‘Never turn a profit into a loss. Never change your stop. Never turn a day trade into a strategic position’. These and other market clichés point to the perennial danger of letting a desire for greater profits corrupt your trade discipline. A trader can always find a new rationale for sustaining a losing position: tomorrow’s statistic will provide a base; the stop-level was barely breached; the pair rebounded; the next support will surely hold; the moon is in the seventh house--a rather dated joke but with the point that the reasons for keeping a losing position take more from emotion than from any reliable trade intelligence. All belie the key point that it is almost always smarter to close an existing position at a modest profit or with a small loss than to invest emotional capital in a market turn, no matter how secure your new trade logic seems. Pause, reassess and if conditions warrant, open a new position.
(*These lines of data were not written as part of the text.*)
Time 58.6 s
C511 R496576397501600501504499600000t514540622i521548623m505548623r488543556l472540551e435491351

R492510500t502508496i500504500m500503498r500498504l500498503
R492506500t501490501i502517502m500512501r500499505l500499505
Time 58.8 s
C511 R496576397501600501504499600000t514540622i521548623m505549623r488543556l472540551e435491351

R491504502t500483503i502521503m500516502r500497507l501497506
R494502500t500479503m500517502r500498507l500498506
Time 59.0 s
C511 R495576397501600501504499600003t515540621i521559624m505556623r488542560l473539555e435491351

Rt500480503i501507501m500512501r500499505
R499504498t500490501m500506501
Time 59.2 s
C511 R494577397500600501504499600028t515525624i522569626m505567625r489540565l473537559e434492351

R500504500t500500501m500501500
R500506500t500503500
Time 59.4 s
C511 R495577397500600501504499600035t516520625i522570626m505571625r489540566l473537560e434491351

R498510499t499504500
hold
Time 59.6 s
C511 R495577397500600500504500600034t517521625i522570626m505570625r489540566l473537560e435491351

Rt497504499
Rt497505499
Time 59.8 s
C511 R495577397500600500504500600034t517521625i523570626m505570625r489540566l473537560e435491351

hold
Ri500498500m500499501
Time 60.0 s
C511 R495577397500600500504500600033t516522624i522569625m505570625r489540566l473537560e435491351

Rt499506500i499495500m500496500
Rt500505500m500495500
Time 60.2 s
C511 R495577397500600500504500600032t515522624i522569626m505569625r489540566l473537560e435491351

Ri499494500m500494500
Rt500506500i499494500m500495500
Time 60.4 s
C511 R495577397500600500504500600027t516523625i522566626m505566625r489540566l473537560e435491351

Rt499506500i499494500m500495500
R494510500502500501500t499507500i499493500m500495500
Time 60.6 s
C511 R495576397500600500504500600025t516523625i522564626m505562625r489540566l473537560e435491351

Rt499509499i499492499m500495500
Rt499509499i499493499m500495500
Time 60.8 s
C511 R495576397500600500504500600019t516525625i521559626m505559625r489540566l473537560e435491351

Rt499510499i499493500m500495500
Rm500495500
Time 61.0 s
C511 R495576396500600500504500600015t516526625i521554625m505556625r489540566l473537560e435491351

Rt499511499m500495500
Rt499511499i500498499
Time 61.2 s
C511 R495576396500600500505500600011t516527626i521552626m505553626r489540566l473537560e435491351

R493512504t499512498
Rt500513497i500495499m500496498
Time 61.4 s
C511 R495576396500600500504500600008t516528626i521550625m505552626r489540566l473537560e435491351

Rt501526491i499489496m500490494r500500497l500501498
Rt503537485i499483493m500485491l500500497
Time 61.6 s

In early 2007 Eur/Yen has been in a strong uptrend for more than a year driven higher by the 2%+ interest differential between European and Japanese rates. When the cross broke above the trend channel for the second time in early April 2007 I went long at 157.50, with a stop at 156.25. As the cross moved higher in the second quarter I moved my stop finally placing it at 160.95 in late May. My take profit at 165.00 was reached in mid-June. But instead of executing I abandoned the order. I decided that the ECB’s rate policy, which had steadily increased rates from 2.00% at the end of 2005 and had just hiked again on June 13th to 4.00% would push the cross even higher. The trend seemed unstoppable. The Eur/Yen did move higher reaching 168.96 on July 13th but then it fell sharply, crashing through my now defunct take profit at 165.00 on July 26th. Then on August 1st, in volatile action, it broke through my stop at 160.95, which I did not execute, to 160.44. The rebound that day was sharp closing at 162.46. I felt relieved that I had held the position. As the stop at 160.95 was now just below the top of the trend channel (161.25) and the penetration of the top border of the channel on the 1st (and my stop at 160.95) had been brief and the recovery had been both rapid and substantial I decided that these two conditions had formed a new strong technical base just above 161.00. I left the stop at 160.95, confident that my long position was now supported by technical and fundamental considerations and that the plunge had been normal profit taking in an otherwise strong uptrend.
Since this is a cautionary tale we know that my assumption was almost immediately disproved. The cross did move higher touching 165.40 on August 8th. I did not take profit, now operating on my new technical and fundamental assumptions. On the 9th it dropped three and a half figures (open 165.03, close 161.57). On the 10th it moved up about 50 points ending at 162.10. On Monday the 13th the descent began in earnest, closing at 160.88. Still, I did not execute my stop at 160.95. But on the 14th, 15th and 16th the cross cascaded lower shedding ten figures from the open on the 14th (160.72) to the low on the 16th (150.01) closing at 153.34. As the market crashed on the 16th I executed my original stop at 156.25.